To each of you from each of us, “Thank you for listening!

Jeff Mohr
Jeff lives smack dab in the middle of the cornfields of Iowa and is a long time horror fan. His first remembered encounters with the genre were The Wizard of Oz, Tarzan gorilla chases, and watching the first broadcast of The Twilight Zone episode, “An Occurrence at Owl Creek Bridge.” While he now qualifies as an old fart, he strives to be an “Old Boy.” Paraphrasing Robert Bloch, he has the heart of a small boy. He keeps it in a jar on his desk. Jeff has written for Horrornews.net and SQ Horror Magazine and co-hosted the SQ Bloodlines podcast. He currently writes for Gruesome Magazine and is co-host of the Decades of Horror The Classic Era and 1970s podcasts.

One thought on “[Podcast] The Ship of Monsters (1960) – Episode 23 – Decades of Horror: The Classic Era”

  1. Okay, that full poster with the cyclops dude holding the woman on your website is A MAZ ING. I so want that on my wall.

    As for the movie itself, I’ll admit I had serious reservations when that cowboy started singing (I am NOT a singing cowboy fan), but even he managed to steal my heart as things went along. I think the secret to enjoying this movie is in giving it plenty of room in your mind to just be what it is, even if what it is is schizophrenic and unnameable, because when you let any expectations drop away and just tune yourself in, it turns out to be a real treat.

    I definitely recognized Lorena Velazquez, here, but wasn’t sure where from. When you mentioned she was in Santos vs. the Vampire Women, I knew that must be it–loved that film–but a quick lookup on IMDB told me she was also in Doctor of Doom, and Wrestling Women vs. the Aztec Mummy, two other Mexican favorites (she played the same character, a wrestler, in both).

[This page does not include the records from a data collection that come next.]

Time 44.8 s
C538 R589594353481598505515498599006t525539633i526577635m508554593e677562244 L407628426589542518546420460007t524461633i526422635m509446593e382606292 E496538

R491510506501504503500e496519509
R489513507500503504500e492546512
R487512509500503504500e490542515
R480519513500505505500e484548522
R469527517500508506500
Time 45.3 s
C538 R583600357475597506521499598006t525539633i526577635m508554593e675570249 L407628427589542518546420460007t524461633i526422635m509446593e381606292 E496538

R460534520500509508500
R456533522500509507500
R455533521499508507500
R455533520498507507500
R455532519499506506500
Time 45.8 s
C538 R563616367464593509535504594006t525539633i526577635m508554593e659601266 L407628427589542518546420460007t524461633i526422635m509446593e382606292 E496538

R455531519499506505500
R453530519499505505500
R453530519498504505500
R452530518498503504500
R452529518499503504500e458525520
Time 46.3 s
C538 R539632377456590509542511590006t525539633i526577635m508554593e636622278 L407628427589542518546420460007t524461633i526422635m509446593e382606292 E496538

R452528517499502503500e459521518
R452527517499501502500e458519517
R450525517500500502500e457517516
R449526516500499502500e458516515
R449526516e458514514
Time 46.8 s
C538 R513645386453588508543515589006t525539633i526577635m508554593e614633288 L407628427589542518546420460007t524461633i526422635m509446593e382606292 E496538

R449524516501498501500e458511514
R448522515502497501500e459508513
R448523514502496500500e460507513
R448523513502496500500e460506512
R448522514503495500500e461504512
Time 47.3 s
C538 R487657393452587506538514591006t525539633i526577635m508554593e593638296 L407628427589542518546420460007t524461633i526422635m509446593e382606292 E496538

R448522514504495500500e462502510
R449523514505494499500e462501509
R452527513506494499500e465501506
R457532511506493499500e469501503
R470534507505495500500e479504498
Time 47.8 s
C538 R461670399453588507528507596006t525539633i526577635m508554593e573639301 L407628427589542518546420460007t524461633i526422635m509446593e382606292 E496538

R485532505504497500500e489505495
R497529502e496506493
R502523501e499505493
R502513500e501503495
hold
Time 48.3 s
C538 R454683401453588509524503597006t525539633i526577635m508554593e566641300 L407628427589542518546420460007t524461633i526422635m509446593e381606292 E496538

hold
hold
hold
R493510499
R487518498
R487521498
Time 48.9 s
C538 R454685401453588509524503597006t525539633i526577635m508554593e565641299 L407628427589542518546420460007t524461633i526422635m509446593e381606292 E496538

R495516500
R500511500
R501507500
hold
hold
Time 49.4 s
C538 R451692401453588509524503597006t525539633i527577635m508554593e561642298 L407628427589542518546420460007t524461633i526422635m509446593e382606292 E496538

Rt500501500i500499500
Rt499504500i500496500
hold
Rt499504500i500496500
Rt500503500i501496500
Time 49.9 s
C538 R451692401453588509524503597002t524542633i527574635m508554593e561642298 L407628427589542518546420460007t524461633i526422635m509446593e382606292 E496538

    Enjoyed hearing that Torr was also in The Robot vs. the Aztec Mummy. I might have to seek that Aztec Mummy trilogy out one of these days. (Though you wouldn’t know it from the titles, Wrestling Women vs. the Aztec Mummy (1964) wasn’t part of that original late-fifties trilogy–different mummy altogether–you know, like Imhotep vs. Kharis.)

    Anyway, I couldn’t quite figure out if Lorena’s character was from Ur, as in some other planet than Venus, or if Ur was supposed to be a country or territory somewhere ON Venus. Sounds like you guys were divided on that too. Her doing the whole vampire thing might make (a little) more sense if she was a different species than the Venusian commander, I suppose. That was a jarring moment for me, going from sci-fi invasion to flying vampire attack with no warning whatsoever of any impending genre-bending. I guess it gave me no more of a whiplash than going from sci-fi to Singing Cowboy did earlier on, though.

    And I’m with you, Jeff: When your infallible robot companion suggests there’s a serious problem with your ship’s engines, you don’t just ignore him and give each other that “oh, he’s so adorable but so stupid and useless” smile–you take his advice and check the engines! What were those two women thinking?! They totally deserved an emergency landing as payback for ignoring ol’ Torr, in my book.

    And yes, Joseph, there WAS a frame holding that cow skeleton up. But I completely missed the fact it had grown horns.

    As for all the diversity of species and improbability of any of those captured males being able to actually mate with a Venusian, I’m going with the idea that the plan was to take them all back to Venus
    and then use some kind of genetic manipulation to pull out desired attributes and use those to create test tube Venusian babies. (Hey, it makes as much sense as anything else we see here.)

    At any rate, I greatly enjoyed both the film and the podcast. Keep up the great work, folks.